Arthur bent over and rummaged among the leaves. When he straightened, he held one last strawberry that Merlin and Niniane had missed in their private feast. He looked at it in wonder. "Amazing. Perfectly ripe at the end of October."

"It's been a warm year, sire."

Arthur turned his frown on Merlin. "There were more strawberries, weren't there, Merlin?"

Merlin nodded. "Yes, sire."

"You ate them all, didn't you, Merlin?"

"Yes. Yes, I did."

Arthur huffed with indignation, as though Merlin should have known he was coming and saved him his portion. "Then I'll feel no guilt about this," he said and scarfed the berry down in one bite.

He tilted his head back with delight as he chewed. It allowed Merlin the privilege of watching his long throat work as he swallowed. Merlin swallowed once himself and looked away. Niniane had started the work of heating him into arousal, and now here was Arthur with the worst timing in the world.

Arthur finally brought his head down and looked at Merlin with wide eyes. "That tasted even better than it looked. Honestly, Merlin, how do you come up with these things?"

"Only the best for my prince," Merlin replied, which made Arthur smile that rare, sweet smile of true pleasure. Merlin smiled back with a little sadness. Arthur could have perfect strawberries every day of the year--once Merlin figured out the trick--if only he could accept where they came from.

Arthur smacked his lips once in a display of satisfaction. He turned and went to pull his bedroll off the back of his saddle, his saunter another indication of his relaxed good mood.

Merlin sighed. He was not, it seemed, going to spend the night in the embrace of a beautiful, magical woman. Instead, he got to sleep next to Arthur while his blood was still rushing fast through his body.

"We've lost a day, thanks to your complete lack of any sense," Arthur called as he finished collecting his things and tending his horse. "But if we cut through the valley a few miles south, we might still make Ealdor by noon, day after next."

That was not going to work for Merlin at all. "You really don't need to come with me, you know."

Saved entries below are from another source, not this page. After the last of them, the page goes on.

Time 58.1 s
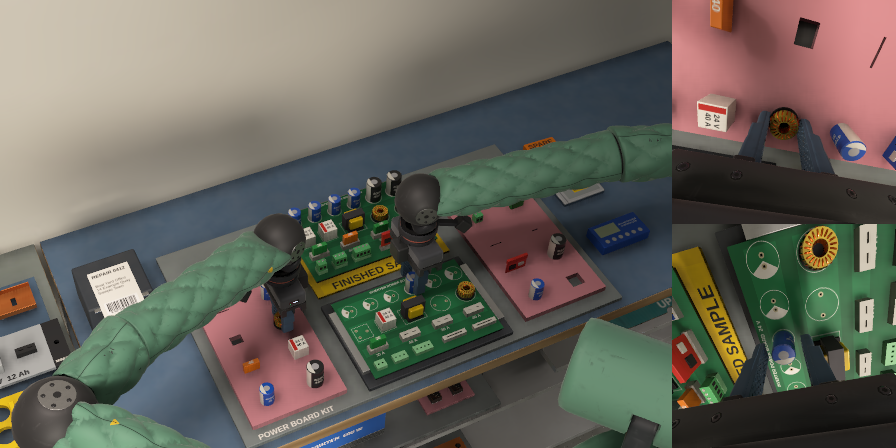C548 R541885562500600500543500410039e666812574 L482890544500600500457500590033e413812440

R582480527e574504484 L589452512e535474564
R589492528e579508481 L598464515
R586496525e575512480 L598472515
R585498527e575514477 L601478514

Arthur dropped his pack and his bedroll next to Merlin's and shook his head. "Obviously I do."

"I'll be fine from here, now that you've set me straight." He did his best to look innocent, confident, and appreciative all at the same time. "They need you in Camelot."

"Not particularly." Arthur unrolled his bed with a kick, not even looking at Merlin's artfully arranged face. "I'll be of much more use patrolling the outlying regions, which I can do on the way to and from Ealdor."

"Wait," Merlin said, suddenly feeling as slow as Arthur often accused him of being. "You were following me to Ealdor? On purpose?"

Arthur still was not looking at Merlin's face, but this time it felt much more deliberate. "Yes, Merlin, some of us do go places on purpose, rather than just aimlessly wandering about the woods."

Merlin squinted at him, as though the firelight flickering over Arthur's features would reveal the mysteries of his behavior. "But why?"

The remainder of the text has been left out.